COP26: Canada and UK launch new research alliance for climate adaptation

09 Nov 2021 | News

The Adaptation Research Alliance brings together universities, aid organisations and national governments to bridge the gap between academic research and communities hit by climate change

Amanda Milling, UK minister of state for Asia

Universities, aid organisations and national governments have launched a new group to coordinate research into adapting to climate change, amid concerns that the right evidence is not reaching people damaged by global warming.  

The Adaptation Research Alliance, launched today at the COP26 climate conference in Glasgow, involves 90 organisations. “The researchers, decision makers, and most vulnerable need to be brought together,” said Amanda Milling, UK minister of state for Asia, at the launch. “There’s no doubt that science and innovation are essential to climate adaptation.”

Adaptation will involve building in resilience to climate change, as opposed to just mitigating its effects by reducing greenhouse gas emissions.

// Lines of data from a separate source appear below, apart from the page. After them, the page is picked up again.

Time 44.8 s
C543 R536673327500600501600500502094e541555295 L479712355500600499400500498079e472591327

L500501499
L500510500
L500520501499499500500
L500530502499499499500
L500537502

It has emerged as a major theme of COP26, with poorer and more vulnerable countries pushing for more climate finance to flow to adaptation.

The ARA involves a handful of UK universities, including SOAS in London, plus the universities of East Anglia and Exeter. The University of Liberia, and the University of Maryland in the US, are also members.

Also involved are philanthropic organisations like the Bill and Melinda Gates Foundation, plus the European Institute of Innovation & Technology’s climate Knowledge and Innovation Community.

At the launch in Glasgow scientists and politicians expressed hope that the new alliance will mean than adaptation research becomes more practically useful.  

Milling said she wants “radical collaboration between those doing research, those taking decisions, and the vulnerable communities”.

“The research we have done has not found its way into the hands…of practitioners,” said Maarten van Aalst, a specialist in climate and disaster resilience at the University of Twente in the Netherlands.

The world needs adaptation research “grounded by the needs of decision makers,” he told delegates.

“The urgency with which we need to develop insights and innovation is acute,” said Izabella Koziell, deputy director general at ICIMOD, a development agency focusing on the Himalayas.

Research evidence had often failed to make its way to those actually impacted by climate change, she said. “I don’t think we’ve been very good at this up to now,” she said.

Instead, adaptation research needs to create better resources like a “common data repository” to build up a better evidence base on which to adapt.  

The new alliance is being led by the UK and Canada. The two countries also announced a related partnership, called Climate Adaptation and Resilience (CLARE), yesterday.

Backed by CA$170 million, CLARE will fund “action-orientated research” to “scale up research and innovation efforts to provide better information on risks, better decision-making tools, and better adaptation solutions to enable transformational change”. Other research funding agencies are invited to join.

“There remain major gaps in funding local research,” said Patricia Fuller, Canada’s ambassador for climate change, speaking at the launch of the ARA, which she described as a “critical initiative at a critical time”.